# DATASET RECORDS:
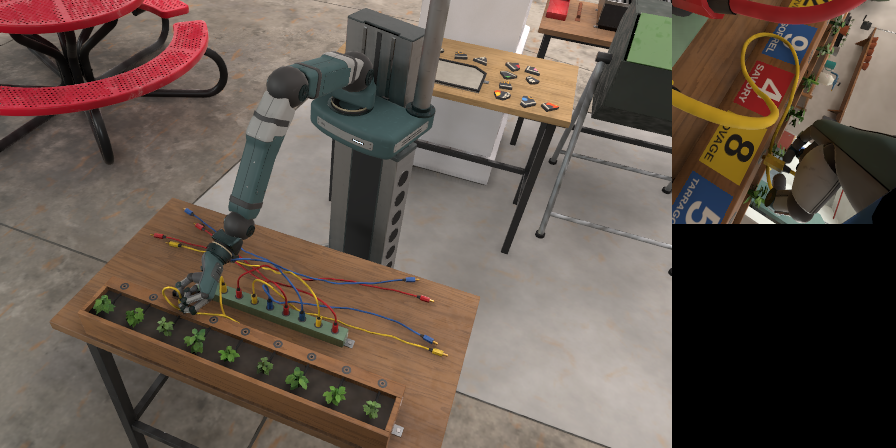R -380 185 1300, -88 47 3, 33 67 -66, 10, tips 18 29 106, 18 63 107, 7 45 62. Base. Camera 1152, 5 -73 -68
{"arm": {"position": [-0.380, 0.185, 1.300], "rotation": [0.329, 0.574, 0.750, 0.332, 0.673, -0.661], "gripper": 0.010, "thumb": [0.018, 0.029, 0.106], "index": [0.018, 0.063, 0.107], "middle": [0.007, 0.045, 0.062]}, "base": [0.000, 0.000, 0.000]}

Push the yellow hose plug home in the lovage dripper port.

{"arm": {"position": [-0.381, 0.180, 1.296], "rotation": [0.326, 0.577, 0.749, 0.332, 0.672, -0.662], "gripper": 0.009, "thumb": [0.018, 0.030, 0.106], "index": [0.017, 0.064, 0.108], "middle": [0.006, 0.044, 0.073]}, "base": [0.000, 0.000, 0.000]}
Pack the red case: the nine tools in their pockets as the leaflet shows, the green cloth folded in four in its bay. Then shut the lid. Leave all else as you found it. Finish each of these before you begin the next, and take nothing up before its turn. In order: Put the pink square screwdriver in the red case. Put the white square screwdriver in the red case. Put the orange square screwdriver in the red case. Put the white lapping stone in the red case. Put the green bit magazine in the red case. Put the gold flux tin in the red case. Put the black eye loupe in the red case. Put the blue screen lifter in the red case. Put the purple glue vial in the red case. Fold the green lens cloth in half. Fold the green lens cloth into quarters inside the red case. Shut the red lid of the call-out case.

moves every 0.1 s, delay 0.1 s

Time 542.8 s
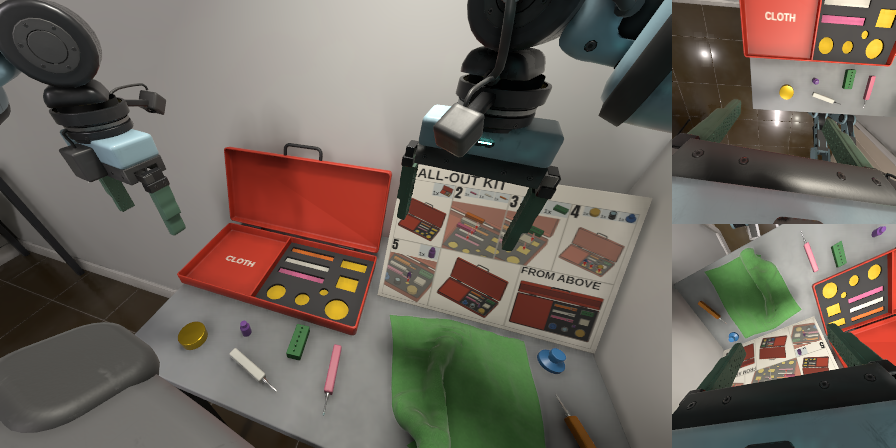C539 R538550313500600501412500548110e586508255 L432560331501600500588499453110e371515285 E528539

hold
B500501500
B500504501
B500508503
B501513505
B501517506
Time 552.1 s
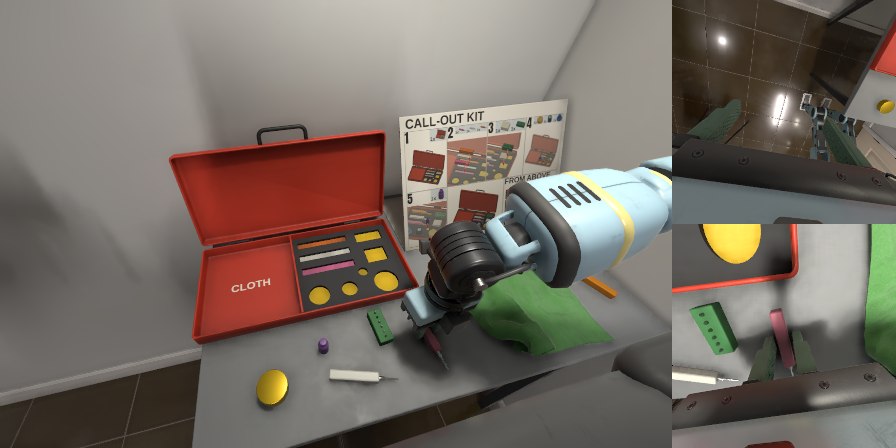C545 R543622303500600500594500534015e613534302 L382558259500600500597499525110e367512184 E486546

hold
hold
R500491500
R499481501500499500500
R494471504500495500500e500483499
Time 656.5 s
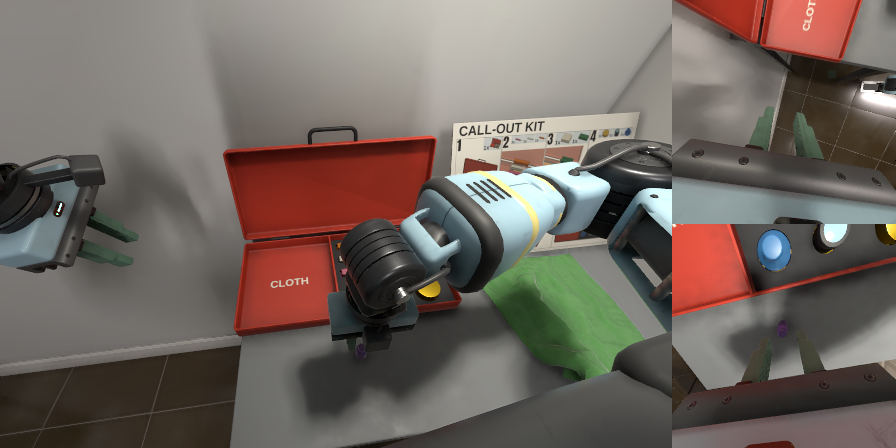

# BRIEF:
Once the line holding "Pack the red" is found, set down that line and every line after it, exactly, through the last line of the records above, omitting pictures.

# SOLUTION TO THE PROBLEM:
Pack the red case: the nine tools in their pockets as the leaflet shows, the green cloth folded in four in its bay. Then shut the lid. Leave all else as you found it. Finish each of these before you begin the next, and take nothing up before its turn. In order: Put the pink square screwdriver in the red case. Put the white square screwdriver in the red case. Put the orange square screwdriver in the red case. Put the white lapping stone in the red case. Put the green bit magazine in the red case. Put the gold flux tin in the red case. Put the black eye loupe in the red case. Put the blue screen lifter in the red case. Put the purple glue vial in the red case. Fold the green lens cloth in half. Fold the green lens cloth into quarters inside the red case. Shut the red lid of the call-out case.

moves every 0.1 s, delay 0.1 s

Time 542.8 s
C539 R538550313500600501412500548110e586508255 L432560331501600500588499453110e371515285 E528539

hold
B500501500
B500504501
B500508503
B501513505
B501517506
Time 552.1 s
C545 R543622303500600500594500534015e613534302 L382558259500600500597499525110e367512184 E486546

hold
hold
R500491500
R499481501500499500500
R494471504500495500500e500483499
Time 656.5 s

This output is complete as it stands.